Future Generation Computer Systems | 2014
Valerie Hendrix; Lavanya Ramakrishnan; Youngryel Ryu; Catharine van Ingen; Keith Jackson; Deborah A. Agarwal
Abstract The Moderate Resolution Imaging Spectroradiometer (MODIS) instrument’s land and atmosphere data are important to many scientific analyses that study processes at both local and global scales. The Terra and Aqua MODIS satellites acquire data of the entire Earth’s surface every one or two days in 36 spectral bands. MODIS data provide information to complement many of the ground-based observations but are extremely critical when studying global phenomena such as gross photosynthesis and evapotranspiration.
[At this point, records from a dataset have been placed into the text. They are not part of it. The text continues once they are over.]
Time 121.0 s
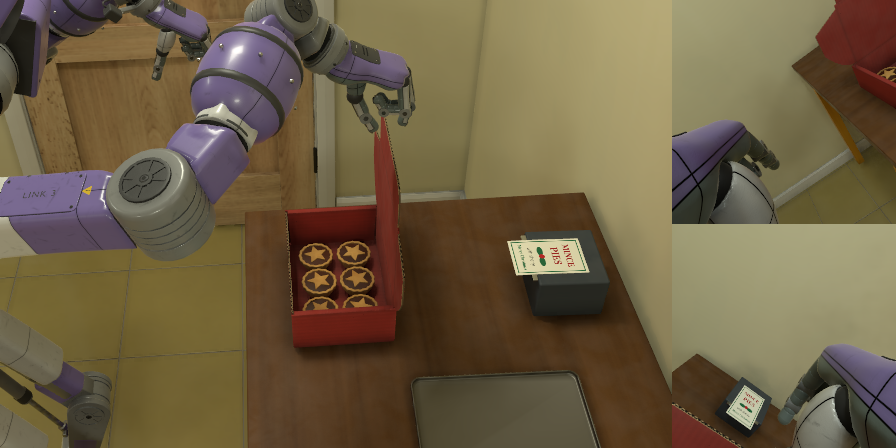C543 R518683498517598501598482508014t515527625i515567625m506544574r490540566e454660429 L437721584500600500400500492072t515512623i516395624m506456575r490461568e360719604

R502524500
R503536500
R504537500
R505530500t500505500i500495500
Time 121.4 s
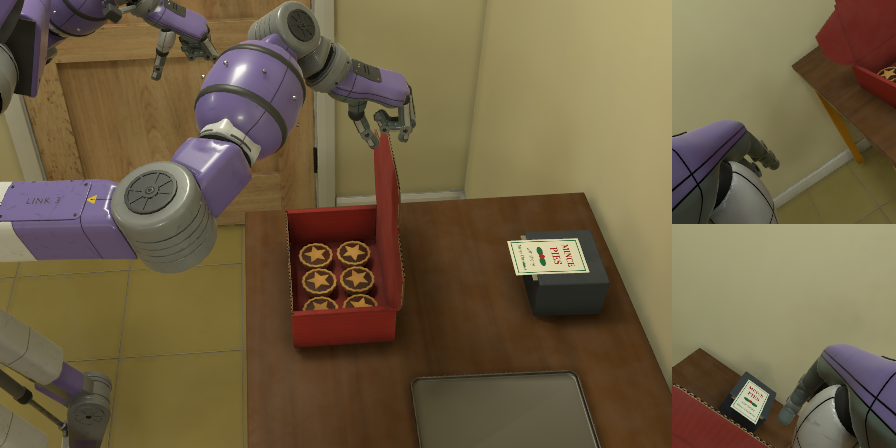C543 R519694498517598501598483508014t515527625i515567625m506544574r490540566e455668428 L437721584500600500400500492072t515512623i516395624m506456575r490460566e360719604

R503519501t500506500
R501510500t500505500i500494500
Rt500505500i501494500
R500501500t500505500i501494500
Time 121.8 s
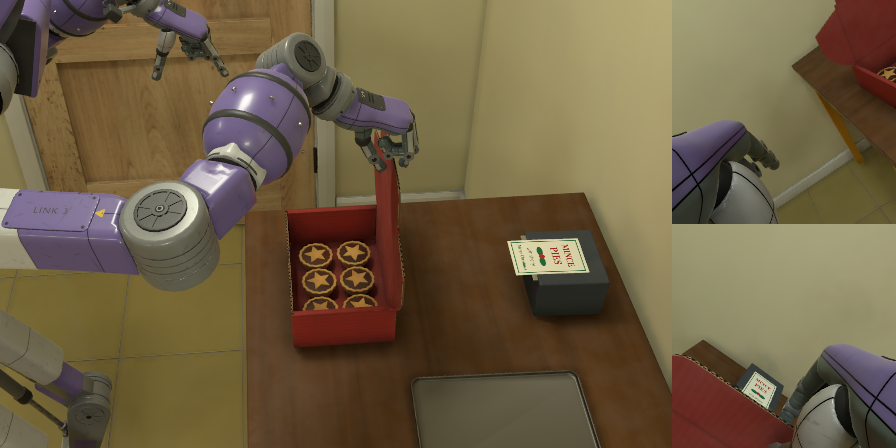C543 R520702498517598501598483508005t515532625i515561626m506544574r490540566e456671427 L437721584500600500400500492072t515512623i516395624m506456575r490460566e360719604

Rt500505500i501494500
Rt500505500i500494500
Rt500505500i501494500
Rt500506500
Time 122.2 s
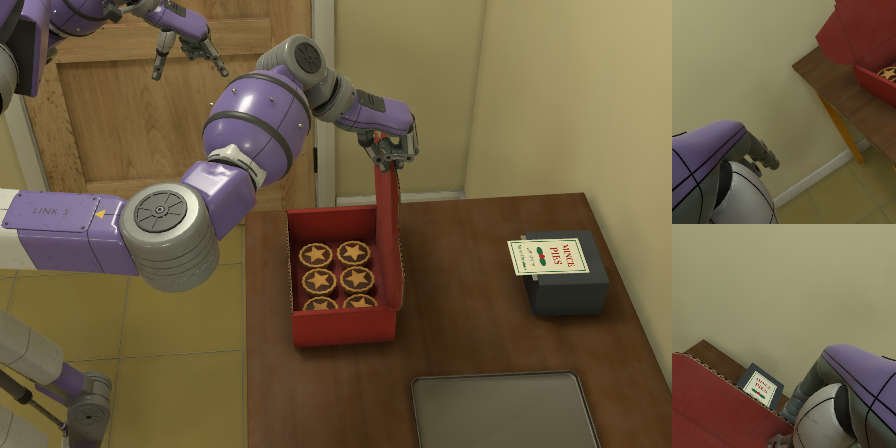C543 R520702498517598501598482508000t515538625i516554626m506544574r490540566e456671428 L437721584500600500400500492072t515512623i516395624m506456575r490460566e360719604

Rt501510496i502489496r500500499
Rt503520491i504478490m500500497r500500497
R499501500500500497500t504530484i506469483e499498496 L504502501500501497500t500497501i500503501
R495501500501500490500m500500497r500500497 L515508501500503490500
However, data procurement and processing can be challenging and cumbersome due to difficulties in volume, size of data and scale of analyses. For example, the very first step in MODIS data processing is to ensure that all products are in the same resolution and coordinate system. The reprojection step involves a complex inverse gridding algorithm and involves downloading tens of thousands of files for a single year that is often infeasible to perform on a scientist’s desktop. Thus, use of large-scale resource environments such as high performance computing (HPC) environments are becoming crucial for processing of MODIS data. However, HPC environments have traditionally been used for tightly coupled applications and present several challenges for managing data-intensive pipelines. We have developed a data-processing pipeline that downloads the MODIS swath products and reprojects the data to a sinusoidal system on an HPC system. The 10 year archive of the reprojected data generated using the pipeline is made available through a web portal. In this paper, we detail a system architecture (CAMP) to manage the lifecycle of MODIS data that includes procurement, storage, processing and dissemination. Our system architecture was developed in the context of the MODIS reprojection pipeline but is extensible to other analyses of MODIS data. Additionally, our work provides a framework and valuable experiences for future developments and deployments of data-intensive pipelines from other scientific domains on HPC systems.